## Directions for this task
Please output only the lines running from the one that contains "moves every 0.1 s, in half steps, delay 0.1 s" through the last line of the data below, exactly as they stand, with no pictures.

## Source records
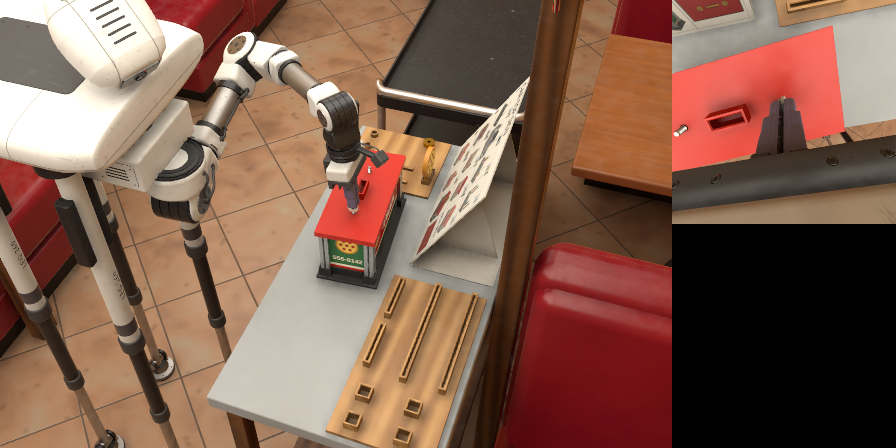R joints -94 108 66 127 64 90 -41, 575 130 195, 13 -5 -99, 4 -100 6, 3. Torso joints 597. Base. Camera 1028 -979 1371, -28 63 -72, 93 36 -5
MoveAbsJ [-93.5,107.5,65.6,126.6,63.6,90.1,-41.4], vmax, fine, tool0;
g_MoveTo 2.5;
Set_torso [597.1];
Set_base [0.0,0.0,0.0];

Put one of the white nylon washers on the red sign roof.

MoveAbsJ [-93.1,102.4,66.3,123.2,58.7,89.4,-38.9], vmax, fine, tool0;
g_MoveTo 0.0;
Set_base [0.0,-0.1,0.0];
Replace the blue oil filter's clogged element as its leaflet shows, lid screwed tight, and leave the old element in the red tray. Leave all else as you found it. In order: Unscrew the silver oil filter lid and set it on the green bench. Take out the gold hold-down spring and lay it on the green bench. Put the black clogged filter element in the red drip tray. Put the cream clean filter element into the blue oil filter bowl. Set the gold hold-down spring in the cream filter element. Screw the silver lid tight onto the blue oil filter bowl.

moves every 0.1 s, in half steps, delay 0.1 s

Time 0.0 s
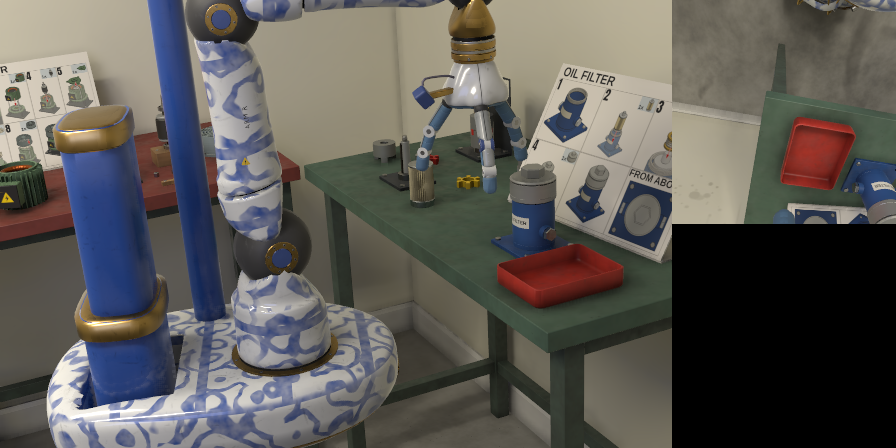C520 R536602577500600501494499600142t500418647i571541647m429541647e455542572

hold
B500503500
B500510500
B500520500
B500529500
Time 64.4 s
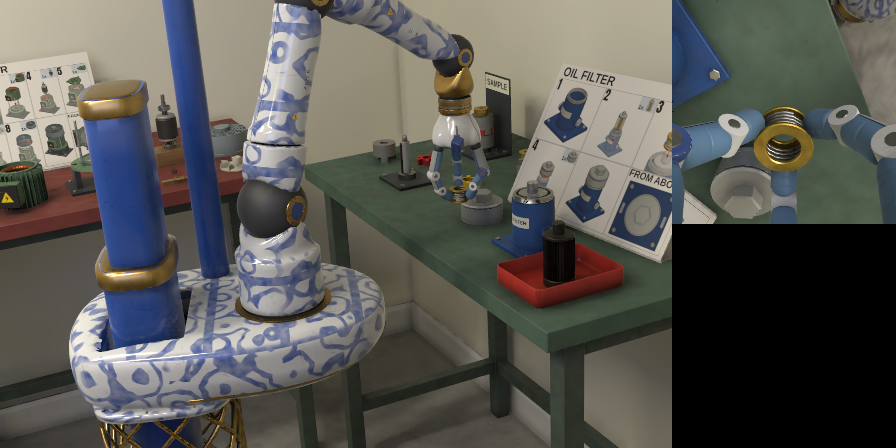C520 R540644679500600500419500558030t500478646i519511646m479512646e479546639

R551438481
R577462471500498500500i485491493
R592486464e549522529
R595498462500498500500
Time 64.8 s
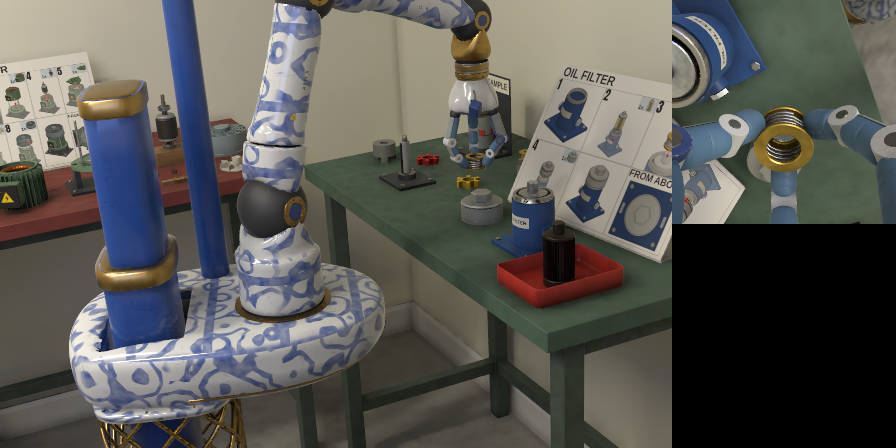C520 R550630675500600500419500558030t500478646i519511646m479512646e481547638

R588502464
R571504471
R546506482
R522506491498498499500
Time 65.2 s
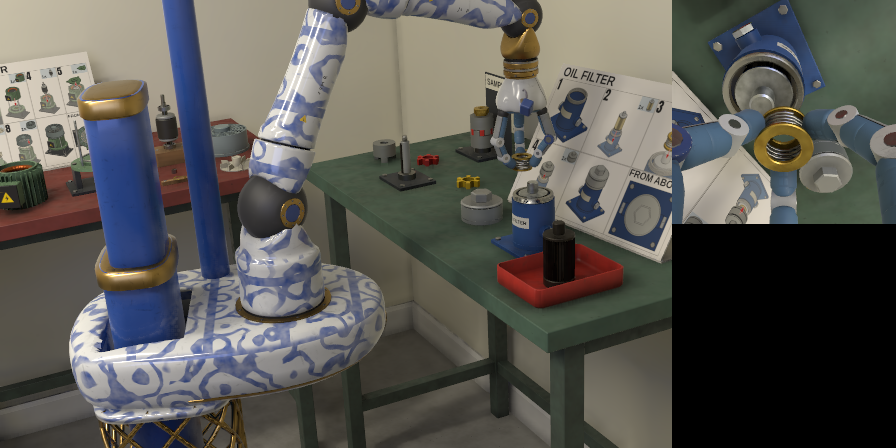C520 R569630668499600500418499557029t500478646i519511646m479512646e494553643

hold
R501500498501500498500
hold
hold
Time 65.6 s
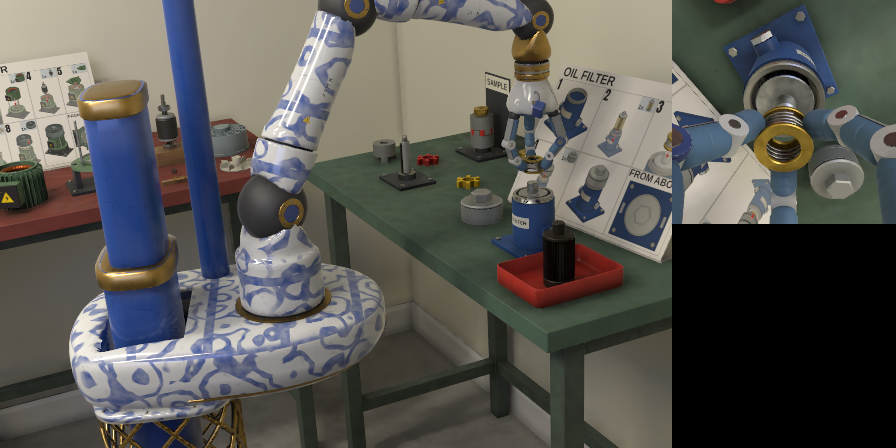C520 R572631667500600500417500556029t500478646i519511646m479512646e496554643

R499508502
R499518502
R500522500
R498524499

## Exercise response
moves every 0.1 s, in half steps, delay 0.1 s

Time 0.0 s
C520 R536602577500600501494499600142t500418647i571541647m429541647e455542572

hold
B500503500
B500510500
B500520500
B500529500
Time 64.4 s
C520 R540644679500600500419500558030t500478646i519511646m479512646e479546639

R551438481
R577462471500498500500i485491493
R592486464e549522529
R595498462500498500500
Time 64.8 s
C520 R550630675500600500419500558030t500478646i519511646m479512646e481547638

R588502464
R571504471
R546506482
R522506491498498499500
Time 65.2 s
C520 R569630668499600500418499557029t500478646i519511646m479512646e494553643

hold
R501500498501500498500
hold
hold
Time 65.6 s
C520 R572631667500600500417500556029t500478646i519511646m479512646e496554643

R499508502
R499518502
R500522500
R498524499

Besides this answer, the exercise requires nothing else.